Peta Nusa Jadi Simpul Kebersamaan untuk Kemandirian Petani
“Akibatnya, petani hanya menjadi obyek pihak lain dengan berbagai kepentingannya, baik itu ekonomi maupun politik,” tegas Bejo.
Editor: Hasanudin Aco
TRIBUNNEWS.COM, JAKARTA – Kebersamaan dan komitmen berbagai pihak terkait sangat penting untuk mengatasi berbagai persoalan pertanian dan tantangan yang dihadapi petani. Pendekatan yang individual dan pragmatis hanya merenggangkan soliditas petani dan sektor pertanian semakin tersisih.
Demikian salah satu gagasan yang dilontarkan ketika Perkumpulan Petani dan Nelayan Nusantara (Peta Nusa) dideklarasikan di Desa Pangarengan, Rajeg, Kabupaten Tangerang, Banten, awal Juli lalu.
Mewakili pendiri Peta Nusa, Bejo Rudiantoro dan Uun Widhi Untoro, menekankan bahwa visi dan kebersamaan yang kuat setidaknya mampu memecahkan beberapa persoalan pertanian.
“Kata kuncinya adalah kebersamaan, bergandengan tangan, rapatkan barisan, satukan visi hadapi permasalahan secara berkelompok, tidak individual. Dan jangan larut dalam kepentingan politik pragmatis yang hanya akan merenggangkan soliditas petani,” demikian disampaikan Bejo, Senin (17/7/2017).

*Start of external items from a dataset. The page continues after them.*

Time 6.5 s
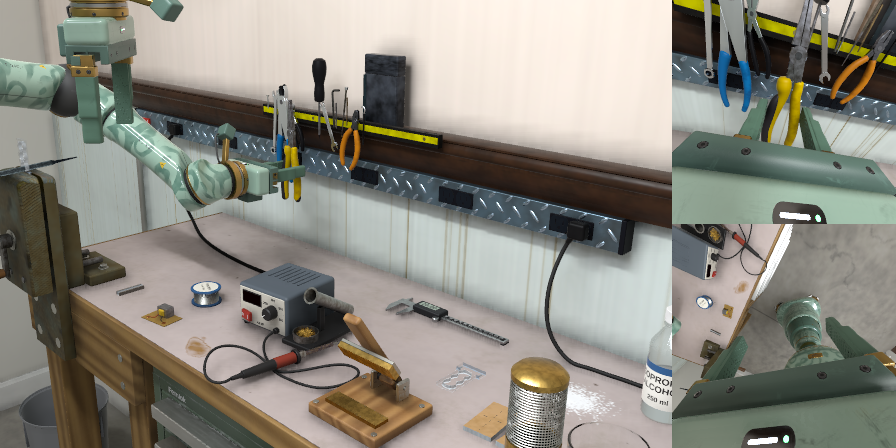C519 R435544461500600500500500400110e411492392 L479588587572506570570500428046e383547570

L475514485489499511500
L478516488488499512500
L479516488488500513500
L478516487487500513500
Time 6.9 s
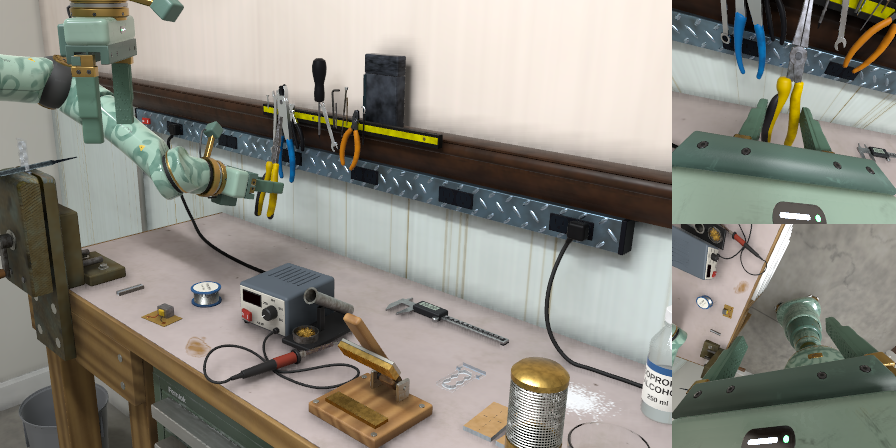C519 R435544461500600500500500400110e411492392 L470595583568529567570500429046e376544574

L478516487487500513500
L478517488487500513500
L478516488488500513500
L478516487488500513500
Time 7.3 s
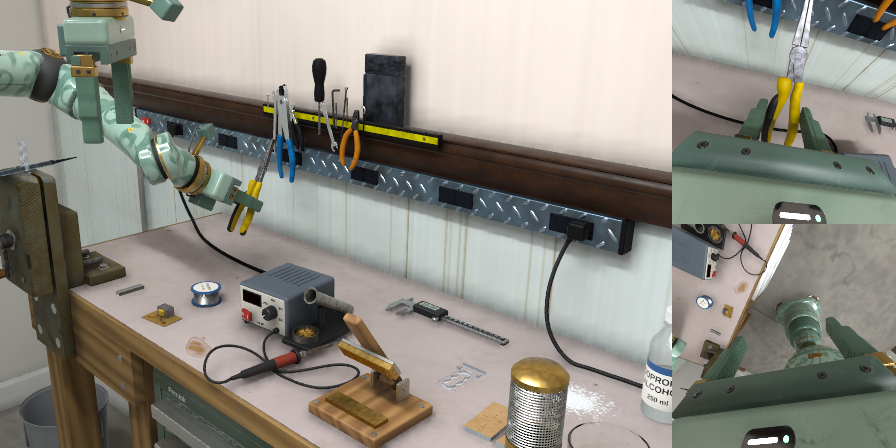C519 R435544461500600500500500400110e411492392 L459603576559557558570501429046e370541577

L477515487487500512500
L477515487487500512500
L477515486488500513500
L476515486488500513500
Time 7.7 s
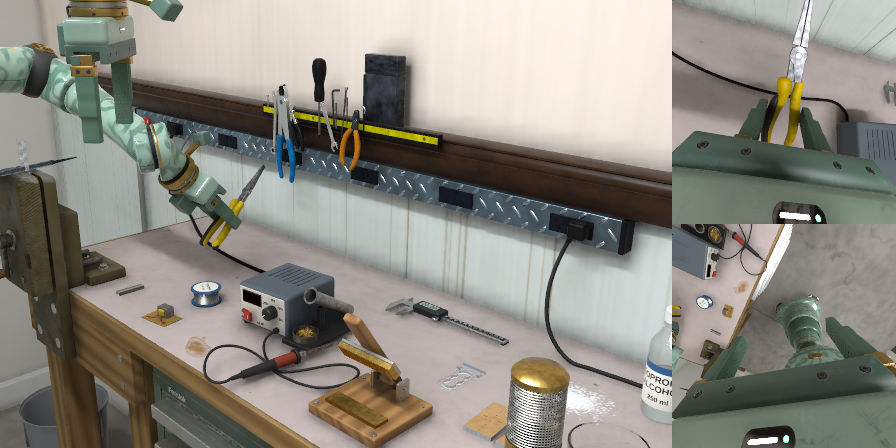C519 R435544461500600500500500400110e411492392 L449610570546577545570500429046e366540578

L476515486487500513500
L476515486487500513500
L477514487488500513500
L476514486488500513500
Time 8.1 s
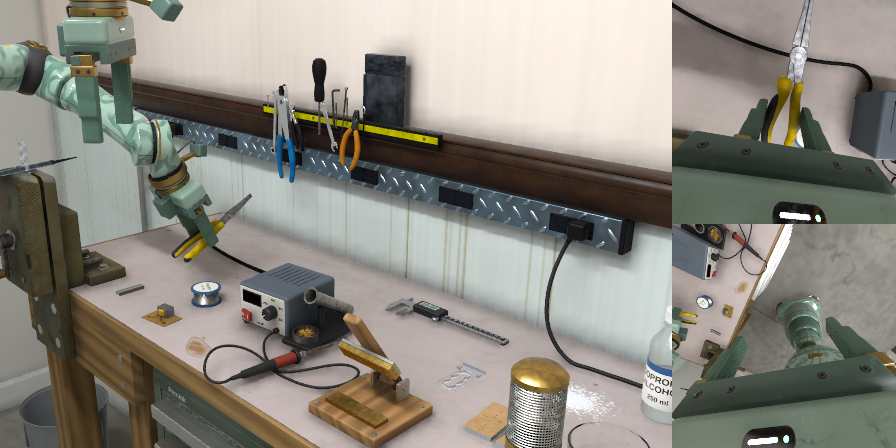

Dikatakan, sejauh ini berbagai upaya untuk membangun pertanian dan pangan dalam arti luas belum optimal. Bahkan, pendekatan selama ini cenderung menjadikan petani hanya sebatas obyek.
Padahal, pilar dalam membangun pertanian dalam arti luas harus menempatkan para petani, peternak, dan nelayan sebagai pelaku utama. Untuk itu, pemberdayaan terhadap petani harus dilakukan agar semakin mandiri dan makmur.
“Petani dihadapkan pada permasalahan struktural yang seolah sulit untuk diurai, terkait dengan ekonomi, politik, sosial budaya, bahkan pertahanan dan kemanan,” tegas Bejo yang juga jebolan Universitas Gadjah Mada (UGM) ini.
Uun menambahkan bahwa simpul kebersamaan yang akan diperankan Peta Nusa harus menjadi sinergi dari berbagai pihak. Mulai dari produsen (petani, peternak, nelayan), pemerintah, penyedia jasa dan sarana pertanian, pihak swasta, hingga konsumen.
“Peta Nusa mendorong sinergi dari berbagai pihak yang mempunyai potensi dan komitmen kuat untuk petani dan pertanian,” ujar lulusan Institut Pertanian Bogor (IPB) ini.
Kebersamaan dan sinergi harus diutamakan karena banyak persoalan yang dihadapi, mulai dari iklim usaha, modal, lahan, benih unggul, pupuk, infrastruktur irigasi, sumber daya manusia, hingga teknologi yang harus diatasi.
Apalagi, petani sebagai pelaku utama sektor ini mempunyai kondisi serba dilematis. Di satu sisi mengharuskan petani bekerja keras banting tulang. Di sisi lain, para petani dihadapkan kepada tingkat kesejahteraan yang rendah.
“Akibatnya, petani hanya menjadi obyek pihak lain dengan berbagai kepentingannya, baik itu ekonomi maupun politik,” tegas Bejo.
Jika berbagai persoalan yang ada tidak segera diatasi, maka upaya mendorong kedaulatan pangan dan sekaligus meningkatkan kesejahteraan petani akan sulit terwujud.